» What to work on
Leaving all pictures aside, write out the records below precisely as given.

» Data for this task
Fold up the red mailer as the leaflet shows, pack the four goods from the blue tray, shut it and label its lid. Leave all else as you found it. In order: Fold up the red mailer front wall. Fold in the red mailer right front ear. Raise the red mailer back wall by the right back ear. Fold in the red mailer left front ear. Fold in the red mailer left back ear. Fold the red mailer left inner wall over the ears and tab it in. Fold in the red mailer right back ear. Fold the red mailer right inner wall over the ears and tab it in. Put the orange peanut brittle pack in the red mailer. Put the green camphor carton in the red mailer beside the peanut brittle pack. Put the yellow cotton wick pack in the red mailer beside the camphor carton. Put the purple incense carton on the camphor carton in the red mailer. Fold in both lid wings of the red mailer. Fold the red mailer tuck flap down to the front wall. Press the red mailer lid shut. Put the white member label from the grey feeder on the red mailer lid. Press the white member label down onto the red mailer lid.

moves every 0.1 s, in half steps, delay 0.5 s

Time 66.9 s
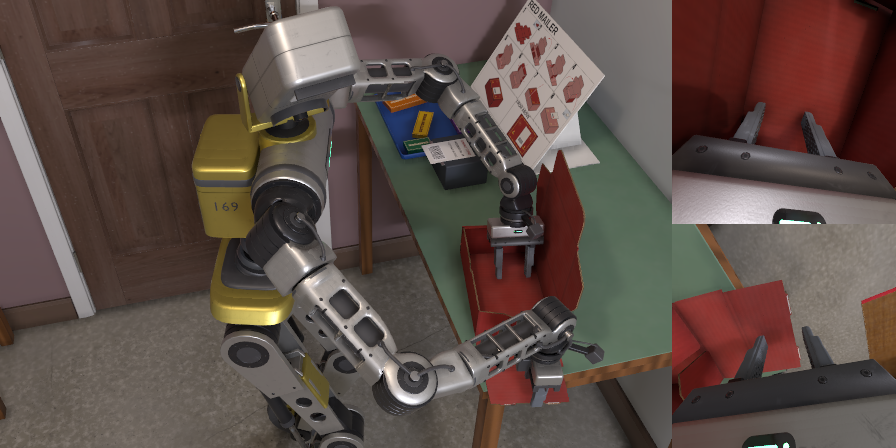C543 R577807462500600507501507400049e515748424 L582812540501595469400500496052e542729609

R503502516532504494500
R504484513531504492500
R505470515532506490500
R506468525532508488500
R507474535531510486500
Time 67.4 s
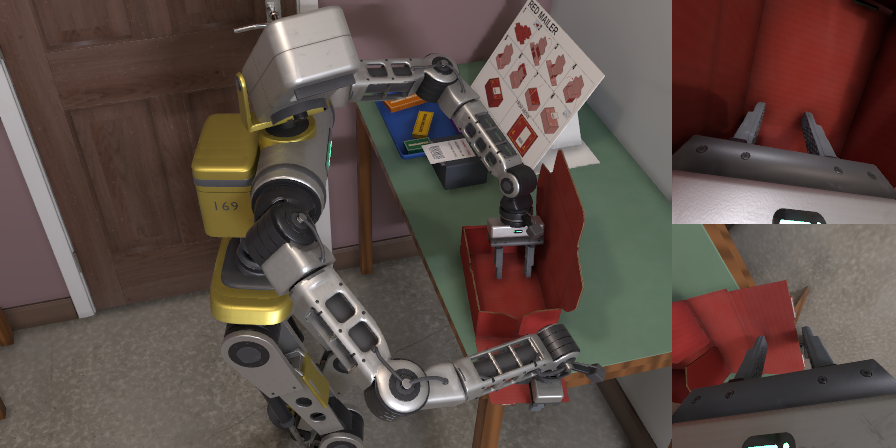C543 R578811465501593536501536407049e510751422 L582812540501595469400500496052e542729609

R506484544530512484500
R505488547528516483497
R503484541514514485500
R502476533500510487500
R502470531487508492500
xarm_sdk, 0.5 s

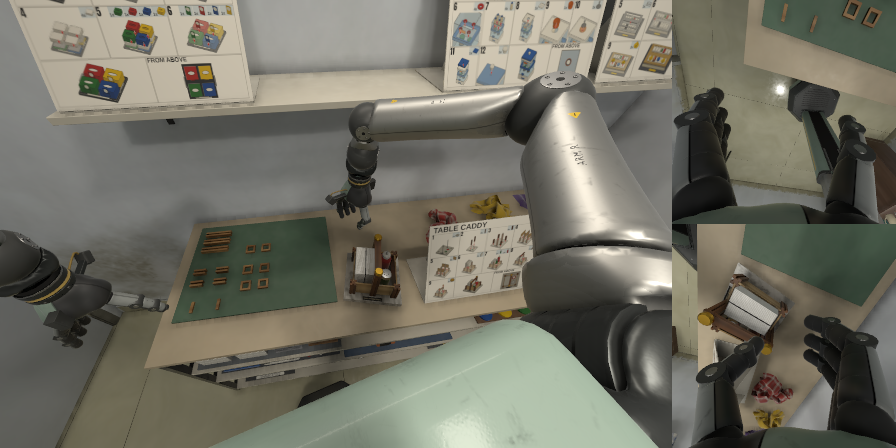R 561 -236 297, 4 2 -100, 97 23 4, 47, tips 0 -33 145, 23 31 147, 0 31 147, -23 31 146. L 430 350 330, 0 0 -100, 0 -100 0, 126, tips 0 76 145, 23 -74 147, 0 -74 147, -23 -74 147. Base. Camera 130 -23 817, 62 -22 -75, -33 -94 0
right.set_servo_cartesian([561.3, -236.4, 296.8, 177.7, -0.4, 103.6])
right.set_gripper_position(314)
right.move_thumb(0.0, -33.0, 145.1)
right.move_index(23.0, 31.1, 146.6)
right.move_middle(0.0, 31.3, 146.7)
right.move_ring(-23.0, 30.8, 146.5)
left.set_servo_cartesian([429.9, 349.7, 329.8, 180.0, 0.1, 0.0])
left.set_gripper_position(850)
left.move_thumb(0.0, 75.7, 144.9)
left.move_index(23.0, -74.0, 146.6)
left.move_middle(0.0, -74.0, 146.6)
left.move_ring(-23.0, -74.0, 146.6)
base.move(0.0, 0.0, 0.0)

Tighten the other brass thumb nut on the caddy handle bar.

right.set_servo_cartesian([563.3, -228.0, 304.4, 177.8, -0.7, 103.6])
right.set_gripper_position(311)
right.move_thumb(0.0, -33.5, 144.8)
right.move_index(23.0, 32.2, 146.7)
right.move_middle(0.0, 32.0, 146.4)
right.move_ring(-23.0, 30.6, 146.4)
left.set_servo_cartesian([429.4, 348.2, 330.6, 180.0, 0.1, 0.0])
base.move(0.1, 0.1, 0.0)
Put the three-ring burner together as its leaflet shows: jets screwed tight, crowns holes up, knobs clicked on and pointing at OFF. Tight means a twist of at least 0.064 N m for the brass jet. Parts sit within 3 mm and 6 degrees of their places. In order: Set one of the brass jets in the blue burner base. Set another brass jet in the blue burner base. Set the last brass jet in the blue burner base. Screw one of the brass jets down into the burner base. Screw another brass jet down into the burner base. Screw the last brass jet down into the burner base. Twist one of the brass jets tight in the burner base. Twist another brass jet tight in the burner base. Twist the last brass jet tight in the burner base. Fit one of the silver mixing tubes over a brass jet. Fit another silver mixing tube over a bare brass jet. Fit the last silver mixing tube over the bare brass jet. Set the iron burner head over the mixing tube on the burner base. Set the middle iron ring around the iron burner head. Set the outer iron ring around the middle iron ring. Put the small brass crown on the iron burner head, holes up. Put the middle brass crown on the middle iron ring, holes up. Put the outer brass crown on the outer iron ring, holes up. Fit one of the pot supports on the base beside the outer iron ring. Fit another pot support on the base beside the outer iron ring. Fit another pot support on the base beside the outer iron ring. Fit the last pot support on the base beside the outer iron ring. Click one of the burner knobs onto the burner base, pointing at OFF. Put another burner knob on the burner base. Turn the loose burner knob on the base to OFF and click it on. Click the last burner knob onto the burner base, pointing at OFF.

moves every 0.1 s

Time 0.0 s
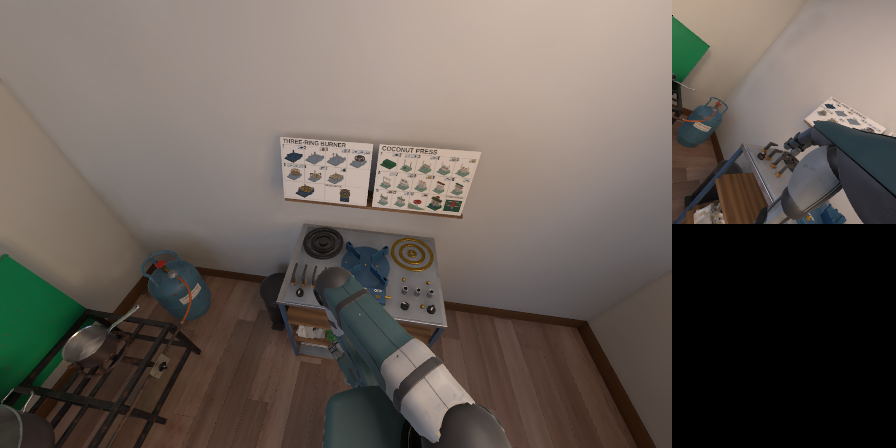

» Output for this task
Fold up the red mailer as the leaflet shows, pack the four goods from the blue tray, shut it and label its lid. Leave all else as you found it. In order: Fold up the red mailer front wall. Fold in the red mailer right front ear. Raise the red mailer back wall by the right back ear. Fold in the red mailer left front ear. Fold in the red mailer left back ear. Fold the red mailer left inner wall over the ears and tab it in. Fold in the red mailer right back ear. Fold the red mailer right inner wall over the ears and tab it in. Put the orange peanut brittle pack in the red mailer. Put the green camphor carton in the red mailer beside the peanut brittle pack. Put the yellow cotton wick pack in the red mailer beside the camphor carton. Put the purple incense carton on the camphor carton in the red mailer. Fold in both lid wings of the red mailer. Fold the red mailer tuck flap down to the front wall. Press the red mailer lid shut. Put the white member label from the grey feeder on the red mailer lid. Press the white member label down onto the red mailer lid.

moves every 0.1 s, in half steps, delay 0.5 s

Time 66.9 s
C543 R577807462500600507501507400049e515748424 L582812540501595469400500496052e542729609

R503502516532504494500
R504484513531504492500
R505470515532506490500
R506468525532508488500
R507474535531510486500
Time 67.4 s
C543 R578811465501593536501536407049e510751422 L582812540501595469400500496052e542729609

R506484544530512484500
R505488547528516483497
R503484541514514485500
R502476533500510487500
R502470531487508492500
xarm_sdk, 0.5 s

R 561 -236 297, 4 2 -100, 97 23 4, 47, tips 0 -33 145, 23 31 147, 0 31 147, -23 31 146. L 430 350 330, 0 0 -100, 0 -100 0, 126, tips 0 76 145, 23 -74 147, 0 -74 147, -23 -74 147. Base. Camera 130 -23 817, 62 -22 -75, -33 -94 0
right.set_servo_cartesian([561.3, -236.4, 296.8, 177.7, -0.4, 103.6])
right.set_gripper_position(314)
right.move_thumb(0.0, -33.0, 145.1)
right.move_index(23.0, 31.1, 146.6)
right.move_middle(0.0, 31.3, 146.7)
right.move_ring(-23.0, 30.8, 146.5)
left.set_servo_cartesian([429.9, 349.7, 329.8, 180.0, 0.1, 0.0])
left.set_gripper_position(850)
left.move_thumb(0.0, 75.7, 144.9)
left.move_index(23.0, -74.0, 146.6)
left.move_middle(0.0, -74.0, 146.6)
left.move_ring(-23.0, -74.0, 146.6)
base.move(0.0, 0.0, 0.0)

Tighten the other brass thumb nut on the caddy handle bar.

right.set_servo_cartesian([563.3, -228.0, 304.4, 177.8, -0.7, 103.6])
right.set_gripper_position(311)
right.move_thumb(0.0, -33.5, 144.8)
right.move_index(23.0, 32.2, 146.7)
right.move_middle(0.0, 32.0, 146.4)
right.move_ring(-23.0, 30.6, 146.4)
left.set_servo_cartesian([429.4, 348.2, 330.6, 180.0, 0.1, 0.0])
base.move(0.1, 0.1, 0.0)
Put the three-ring burner together as its leaflet shows: jets screwed tight, crowns holes up, knobs clicked on and pointing at OFF. Tight means a twist of at least 0.064 N m for the brass jet. Parts sit within 3 mm and 6 degrees of their places. In order: Set one of the brass jets in the blue burner base. Set another brass jet in the blue burner base. Set the last brass jet in the blue burner base. Screw one of the brass jets down into the burner base. Screw another brass jet down into the burner base. Screw the last brass jet down into the burner base. Twist one of the brass jets tight in the burner base. Twist another brass jet tight in the burner base. Twist the last brass jet tight in the burner base. Fit one of the silver mixing tubes over a brass jet. Fit another silver mixing tube over a bare brass jet. Fit the last silver mixing tube over the bare brass jet. Set the iron burner head over the mixing tube on the burner base. Set the middle iron ring around the iron burner head. Set the outer iron ring around the middle iron ring. Put the small brass crown on the iron burner head, holes up. Put the middle brass crown on the middle iron ring, holes up. Put the outer brass crown on the outer iron ring, holes up. Fit one of the pot supports on the base beside the outer iron ring. Fit another pot support on the base beside the outer iron ring. Fit another pot support on the base beside the outer iron ring. Fit the last pot support on the base beside the outer iron ring. Click one of the burner knobs onto the burner base, pointing at OFF. Put another burner knob on the burner base. Turn the loose burner knob on the base to OFF and click it on. Click the last burner knob onto the burner base, pointing at OFF.

moves every 0.1 s

Time 0.0 s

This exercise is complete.